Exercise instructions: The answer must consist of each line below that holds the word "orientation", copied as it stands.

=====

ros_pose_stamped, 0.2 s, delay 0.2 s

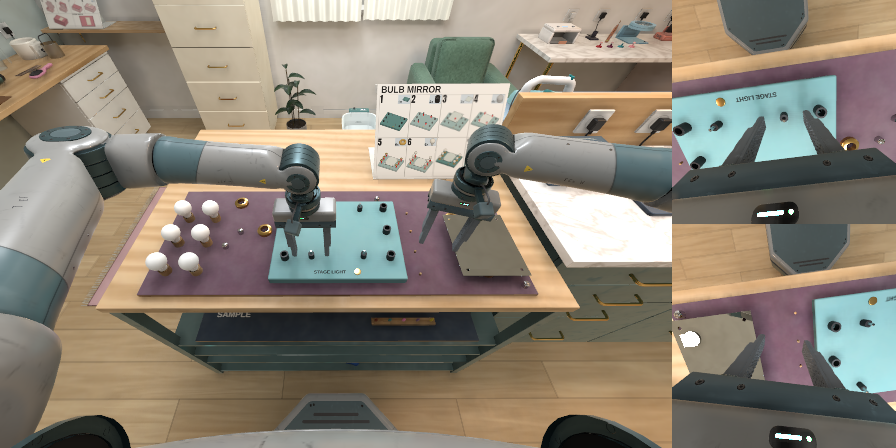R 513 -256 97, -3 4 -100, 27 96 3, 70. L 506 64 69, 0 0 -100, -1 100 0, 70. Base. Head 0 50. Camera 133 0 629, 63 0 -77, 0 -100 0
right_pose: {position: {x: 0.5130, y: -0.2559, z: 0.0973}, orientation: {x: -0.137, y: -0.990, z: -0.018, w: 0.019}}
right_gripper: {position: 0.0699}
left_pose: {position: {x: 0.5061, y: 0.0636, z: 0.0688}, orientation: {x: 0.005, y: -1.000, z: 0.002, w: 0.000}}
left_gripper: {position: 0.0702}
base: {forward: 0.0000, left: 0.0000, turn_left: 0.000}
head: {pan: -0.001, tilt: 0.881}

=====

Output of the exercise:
right_pose: {position: {x: 0.5130, y: -0.2559, z: 0.0973}, orientation: {x: -0.137, y: -0.990, z: -0.018, w: 0.019}}
left_pose: {position: {x: 0.5061, y: 0.0636, z: 0.0688}, orientation: {x: 0.005, y: -1.000, z: 0.002, w: 0.000}}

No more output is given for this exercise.